I don't do a lot of black and white photography. I prefer the world as God made it...full of rich color and tone. Once in a while however, now that it is easy to produce high quality B&W conversions in software, after the fact so to speak, I am inspired to try a black and white rendition of one of my shots. I have taken this little exposed section of birch root many times, in many seasons, and I was tempted to try again yesterday. In color it is one of my better attempts, and I had to wonder what it would be like in B&W. Polarr has a whole set of B&W conversion filters, based on the performance of 1930's, large format, black and white film. I ran through them, testing the effects, and really liked this one.

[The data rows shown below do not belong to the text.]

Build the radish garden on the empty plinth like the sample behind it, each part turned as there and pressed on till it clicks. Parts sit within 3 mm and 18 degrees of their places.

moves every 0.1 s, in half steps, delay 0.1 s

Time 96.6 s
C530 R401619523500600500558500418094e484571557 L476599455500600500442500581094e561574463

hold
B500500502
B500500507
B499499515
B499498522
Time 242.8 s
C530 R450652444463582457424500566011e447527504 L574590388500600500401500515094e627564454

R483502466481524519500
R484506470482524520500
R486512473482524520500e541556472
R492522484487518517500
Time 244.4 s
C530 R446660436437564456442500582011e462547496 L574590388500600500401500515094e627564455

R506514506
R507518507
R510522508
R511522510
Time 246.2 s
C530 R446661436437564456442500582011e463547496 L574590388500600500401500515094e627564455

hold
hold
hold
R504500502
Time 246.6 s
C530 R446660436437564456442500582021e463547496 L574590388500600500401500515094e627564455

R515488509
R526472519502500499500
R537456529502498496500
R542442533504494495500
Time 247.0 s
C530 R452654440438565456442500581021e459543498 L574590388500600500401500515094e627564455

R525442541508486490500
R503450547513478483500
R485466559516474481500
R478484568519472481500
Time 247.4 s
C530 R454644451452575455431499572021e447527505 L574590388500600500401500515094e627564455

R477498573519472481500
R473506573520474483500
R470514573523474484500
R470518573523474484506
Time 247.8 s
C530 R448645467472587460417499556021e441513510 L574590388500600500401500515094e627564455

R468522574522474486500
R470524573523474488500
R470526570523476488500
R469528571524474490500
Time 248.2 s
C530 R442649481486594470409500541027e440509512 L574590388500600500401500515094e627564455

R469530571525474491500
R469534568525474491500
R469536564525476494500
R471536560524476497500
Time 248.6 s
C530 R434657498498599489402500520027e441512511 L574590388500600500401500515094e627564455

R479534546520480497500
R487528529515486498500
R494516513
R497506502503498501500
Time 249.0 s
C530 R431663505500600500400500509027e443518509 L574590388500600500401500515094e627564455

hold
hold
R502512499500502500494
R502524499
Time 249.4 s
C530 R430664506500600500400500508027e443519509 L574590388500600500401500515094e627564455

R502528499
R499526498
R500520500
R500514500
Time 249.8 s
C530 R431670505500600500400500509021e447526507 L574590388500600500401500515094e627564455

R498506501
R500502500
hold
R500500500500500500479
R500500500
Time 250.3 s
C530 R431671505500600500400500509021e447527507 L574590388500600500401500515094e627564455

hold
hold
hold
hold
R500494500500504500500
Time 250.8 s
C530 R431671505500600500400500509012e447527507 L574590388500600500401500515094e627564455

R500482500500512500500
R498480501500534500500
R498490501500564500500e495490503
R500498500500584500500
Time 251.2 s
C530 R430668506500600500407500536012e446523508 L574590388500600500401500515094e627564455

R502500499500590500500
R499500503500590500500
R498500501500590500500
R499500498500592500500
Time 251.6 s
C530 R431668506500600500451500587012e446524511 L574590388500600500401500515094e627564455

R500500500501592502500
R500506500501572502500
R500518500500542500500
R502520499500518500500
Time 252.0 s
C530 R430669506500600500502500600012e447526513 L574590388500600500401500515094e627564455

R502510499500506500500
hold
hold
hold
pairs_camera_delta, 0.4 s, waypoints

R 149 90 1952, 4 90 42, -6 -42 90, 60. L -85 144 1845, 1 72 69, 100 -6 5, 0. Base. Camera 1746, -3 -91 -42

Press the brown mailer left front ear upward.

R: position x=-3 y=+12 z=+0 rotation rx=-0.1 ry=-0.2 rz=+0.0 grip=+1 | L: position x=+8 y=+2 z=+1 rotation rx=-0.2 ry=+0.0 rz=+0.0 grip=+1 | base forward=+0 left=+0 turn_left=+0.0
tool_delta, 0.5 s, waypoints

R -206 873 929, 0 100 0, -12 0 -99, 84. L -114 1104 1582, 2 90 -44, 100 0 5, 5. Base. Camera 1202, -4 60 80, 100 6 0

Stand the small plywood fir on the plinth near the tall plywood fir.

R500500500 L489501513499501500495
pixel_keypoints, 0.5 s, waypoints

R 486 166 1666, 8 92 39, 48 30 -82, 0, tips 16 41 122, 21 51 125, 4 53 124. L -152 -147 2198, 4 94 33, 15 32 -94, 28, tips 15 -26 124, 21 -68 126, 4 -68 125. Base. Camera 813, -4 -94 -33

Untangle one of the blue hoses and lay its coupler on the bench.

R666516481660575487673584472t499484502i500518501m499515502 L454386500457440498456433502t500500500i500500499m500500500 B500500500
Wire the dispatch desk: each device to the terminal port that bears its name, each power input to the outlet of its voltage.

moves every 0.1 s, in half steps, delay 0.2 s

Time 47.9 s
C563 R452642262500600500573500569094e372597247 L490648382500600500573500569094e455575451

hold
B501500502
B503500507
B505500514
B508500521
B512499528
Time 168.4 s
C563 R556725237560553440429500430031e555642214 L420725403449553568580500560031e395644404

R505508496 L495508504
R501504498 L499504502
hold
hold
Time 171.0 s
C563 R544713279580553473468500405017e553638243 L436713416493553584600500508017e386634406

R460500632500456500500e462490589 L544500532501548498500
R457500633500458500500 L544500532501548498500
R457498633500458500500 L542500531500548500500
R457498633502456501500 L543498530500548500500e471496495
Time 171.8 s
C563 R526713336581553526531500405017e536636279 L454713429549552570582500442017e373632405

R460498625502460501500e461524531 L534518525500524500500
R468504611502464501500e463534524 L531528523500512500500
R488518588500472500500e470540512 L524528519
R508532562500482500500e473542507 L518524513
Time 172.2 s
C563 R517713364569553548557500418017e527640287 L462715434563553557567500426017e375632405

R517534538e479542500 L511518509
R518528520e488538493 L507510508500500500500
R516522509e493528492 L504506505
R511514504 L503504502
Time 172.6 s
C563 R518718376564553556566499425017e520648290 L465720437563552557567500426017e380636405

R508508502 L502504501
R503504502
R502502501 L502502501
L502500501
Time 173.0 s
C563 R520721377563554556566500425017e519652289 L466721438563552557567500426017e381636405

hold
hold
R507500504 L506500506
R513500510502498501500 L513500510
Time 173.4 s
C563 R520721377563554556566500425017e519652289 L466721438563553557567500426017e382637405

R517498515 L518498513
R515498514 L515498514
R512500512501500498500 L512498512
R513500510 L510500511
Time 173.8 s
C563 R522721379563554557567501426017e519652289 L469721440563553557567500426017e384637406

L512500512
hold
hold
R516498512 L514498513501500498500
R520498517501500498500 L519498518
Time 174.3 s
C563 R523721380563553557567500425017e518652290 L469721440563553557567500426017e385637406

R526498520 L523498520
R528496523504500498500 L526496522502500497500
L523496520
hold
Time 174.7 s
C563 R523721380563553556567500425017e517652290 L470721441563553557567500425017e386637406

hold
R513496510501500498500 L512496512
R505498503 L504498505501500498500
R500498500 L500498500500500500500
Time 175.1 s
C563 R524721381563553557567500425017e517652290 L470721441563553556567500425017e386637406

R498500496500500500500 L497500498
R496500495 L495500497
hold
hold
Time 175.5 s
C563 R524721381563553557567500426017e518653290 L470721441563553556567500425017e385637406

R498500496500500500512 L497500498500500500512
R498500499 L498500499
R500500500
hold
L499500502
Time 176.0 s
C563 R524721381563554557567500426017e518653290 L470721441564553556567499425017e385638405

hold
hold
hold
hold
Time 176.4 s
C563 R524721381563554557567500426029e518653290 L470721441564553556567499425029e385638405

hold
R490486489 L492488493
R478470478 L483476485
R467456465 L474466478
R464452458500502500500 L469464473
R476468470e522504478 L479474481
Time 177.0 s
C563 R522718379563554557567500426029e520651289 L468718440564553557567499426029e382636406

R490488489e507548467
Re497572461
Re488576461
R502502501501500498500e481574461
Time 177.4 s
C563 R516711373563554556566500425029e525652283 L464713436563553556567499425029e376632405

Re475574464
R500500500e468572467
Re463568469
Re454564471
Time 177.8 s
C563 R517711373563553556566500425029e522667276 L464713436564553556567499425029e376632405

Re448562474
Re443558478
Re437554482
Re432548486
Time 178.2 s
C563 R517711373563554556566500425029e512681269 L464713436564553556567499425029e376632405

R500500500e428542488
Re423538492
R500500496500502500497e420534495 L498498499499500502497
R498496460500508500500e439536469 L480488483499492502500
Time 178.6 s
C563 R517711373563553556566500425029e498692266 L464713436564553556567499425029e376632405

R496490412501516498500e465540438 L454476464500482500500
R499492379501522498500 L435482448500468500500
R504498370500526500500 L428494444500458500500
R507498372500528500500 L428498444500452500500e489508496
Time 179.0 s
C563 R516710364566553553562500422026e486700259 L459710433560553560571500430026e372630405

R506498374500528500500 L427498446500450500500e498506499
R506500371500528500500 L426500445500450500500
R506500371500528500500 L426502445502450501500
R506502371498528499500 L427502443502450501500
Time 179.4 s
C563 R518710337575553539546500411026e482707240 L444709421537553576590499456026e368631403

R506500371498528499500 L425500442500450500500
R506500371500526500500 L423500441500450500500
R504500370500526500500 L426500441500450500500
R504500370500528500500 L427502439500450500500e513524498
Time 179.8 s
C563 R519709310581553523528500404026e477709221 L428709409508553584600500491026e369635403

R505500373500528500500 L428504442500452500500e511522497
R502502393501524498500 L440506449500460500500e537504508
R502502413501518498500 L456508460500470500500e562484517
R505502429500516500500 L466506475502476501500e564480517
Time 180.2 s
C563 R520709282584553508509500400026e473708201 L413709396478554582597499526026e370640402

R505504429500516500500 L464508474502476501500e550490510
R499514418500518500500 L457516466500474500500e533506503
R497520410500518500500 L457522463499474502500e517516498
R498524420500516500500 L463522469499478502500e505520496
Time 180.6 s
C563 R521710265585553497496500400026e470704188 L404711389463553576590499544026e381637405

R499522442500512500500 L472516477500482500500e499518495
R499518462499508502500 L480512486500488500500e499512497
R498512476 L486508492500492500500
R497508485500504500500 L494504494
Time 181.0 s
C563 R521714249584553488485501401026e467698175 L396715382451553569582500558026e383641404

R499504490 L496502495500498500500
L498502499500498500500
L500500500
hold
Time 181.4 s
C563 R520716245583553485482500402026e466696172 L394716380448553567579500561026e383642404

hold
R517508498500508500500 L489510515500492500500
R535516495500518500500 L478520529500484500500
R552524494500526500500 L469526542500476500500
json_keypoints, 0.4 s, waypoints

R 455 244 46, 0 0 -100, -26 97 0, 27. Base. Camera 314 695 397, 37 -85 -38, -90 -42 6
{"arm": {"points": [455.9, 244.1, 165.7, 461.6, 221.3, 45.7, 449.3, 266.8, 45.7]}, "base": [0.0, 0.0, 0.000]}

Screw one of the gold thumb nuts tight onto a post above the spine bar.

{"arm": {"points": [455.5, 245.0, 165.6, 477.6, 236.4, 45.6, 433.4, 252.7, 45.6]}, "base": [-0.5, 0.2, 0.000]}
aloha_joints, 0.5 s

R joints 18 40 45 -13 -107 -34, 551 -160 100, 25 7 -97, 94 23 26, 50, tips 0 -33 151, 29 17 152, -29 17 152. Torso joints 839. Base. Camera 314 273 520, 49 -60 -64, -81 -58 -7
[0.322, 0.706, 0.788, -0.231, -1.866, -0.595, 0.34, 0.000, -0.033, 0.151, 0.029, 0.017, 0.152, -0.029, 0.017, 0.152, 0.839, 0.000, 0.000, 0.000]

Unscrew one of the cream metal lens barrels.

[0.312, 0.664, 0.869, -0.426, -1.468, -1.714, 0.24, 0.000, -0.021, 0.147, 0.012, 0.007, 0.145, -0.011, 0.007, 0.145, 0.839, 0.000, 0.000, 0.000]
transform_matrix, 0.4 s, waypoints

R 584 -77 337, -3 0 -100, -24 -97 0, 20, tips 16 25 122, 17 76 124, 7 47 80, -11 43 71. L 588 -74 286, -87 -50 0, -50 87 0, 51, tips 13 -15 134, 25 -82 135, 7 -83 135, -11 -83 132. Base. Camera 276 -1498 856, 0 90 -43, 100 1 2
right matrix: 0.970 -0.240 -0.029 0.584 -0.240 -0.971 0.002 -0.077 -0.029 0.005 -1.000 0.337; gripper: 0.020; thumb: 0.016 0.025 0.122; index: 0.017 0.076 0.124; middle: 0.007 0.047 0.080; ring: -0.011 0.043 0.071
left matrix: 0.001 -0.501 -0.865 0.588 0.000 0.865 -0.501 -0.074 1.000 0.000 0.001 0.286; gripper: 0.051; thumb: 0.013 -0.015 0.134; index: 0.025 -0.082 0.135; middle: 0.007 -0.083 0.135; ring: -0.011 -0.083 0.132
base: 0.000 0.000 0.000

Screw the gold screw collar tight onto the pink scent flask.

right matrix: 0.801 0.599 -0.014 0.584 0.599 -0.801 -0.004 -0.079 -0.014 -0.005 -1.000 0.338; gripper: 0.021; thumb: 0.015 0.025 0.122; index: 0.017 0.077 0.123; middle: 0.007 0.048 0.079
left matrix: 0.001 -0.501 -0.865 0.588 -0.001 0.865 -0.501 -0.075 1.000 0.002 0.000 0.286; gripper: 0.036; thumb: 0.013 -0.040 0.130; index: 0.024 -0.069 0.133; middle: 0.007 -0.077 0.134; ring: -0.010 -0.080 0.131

Photographers (and just regular folk, I guess) who like b&w say that it strips the world down to its basic, underlying structure, and reveals shape and form and texture that we miss in the riot of color. I think they might feel that b&w is somehow more artistic than a color rendition of the same scene...not just reproducing the world around us, but offering a definite interpretation...showing more than the average eye sees.

This collection is all about the generous eye...the one that sees God in everything...that sees form and structure and texture in the light of Holy Spirit, the spirit of creation. In a way what the generous eye sees is as different from commonly excepted reality...from what we expect to see of the world...as a black and white image is from color. And like the most generous interpretation of a black and white image, the generous eye always sees through to the underlying reality that is all spirit...the living substance, the loving life, that forms the core of common experience...the light within like the glow within a burning coal. 

May your eye be generous this and every day. Happy Sunday!